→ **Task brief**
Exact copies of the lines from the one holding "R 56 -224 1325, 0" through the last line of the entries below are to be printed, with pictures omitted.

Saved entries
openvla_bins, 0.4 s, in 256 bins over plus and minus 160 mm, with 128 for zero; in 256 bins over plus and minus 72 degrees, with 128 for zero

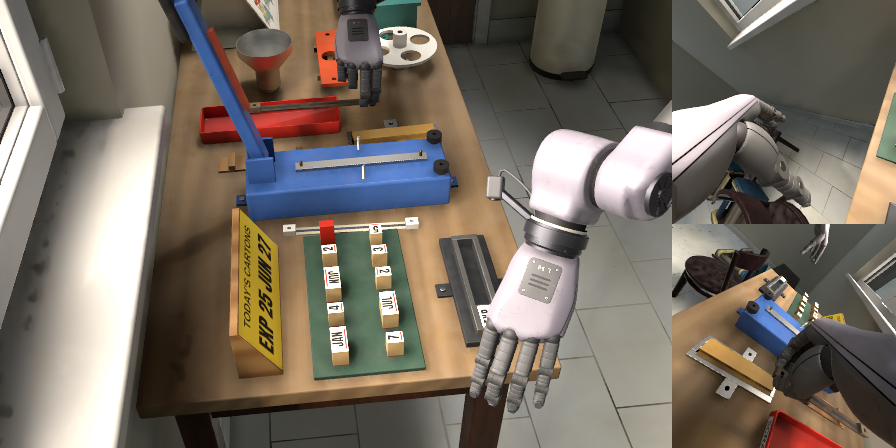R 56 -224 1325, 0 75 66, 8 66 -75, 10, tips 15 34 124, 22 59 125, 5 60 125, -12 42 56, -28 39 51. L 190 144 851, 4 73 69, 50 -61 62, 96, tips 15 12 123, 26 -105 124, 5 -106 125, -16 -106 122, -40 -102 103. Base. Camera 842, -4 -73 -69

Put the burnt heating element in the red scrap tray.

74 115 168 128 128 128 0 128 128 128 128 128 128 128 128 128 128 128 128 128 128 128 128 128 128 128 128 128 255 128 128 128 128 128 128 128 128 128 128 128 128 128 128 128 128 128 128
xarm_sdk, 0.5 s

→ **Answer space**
R 56 -224 1325, 0 75 66, 8 66 -75, 10, tips 15 34 124, 22 59 125, 5 60 125, -12 42 56, -28 39 51. L 190 144 851, 4 73 69, 50 -61 62, 96, tips 15 12 123, 26 -105 124, 5 -106 125, -16 -106 122, -40 -102 103. Base. Camera 842, -4 -73 -69

Put the burnt heating element in the red scrap tray.

74 115 168 128 128 128 0 128 128 128 128 128 128 128 128 128 128 128 128 128 128 128 128 128 128 128 128 128 255 128 128 128 128 128 128 128 128 128 128 128 128 128 128 128 128 128 128
xarm_sdk, 0.5 s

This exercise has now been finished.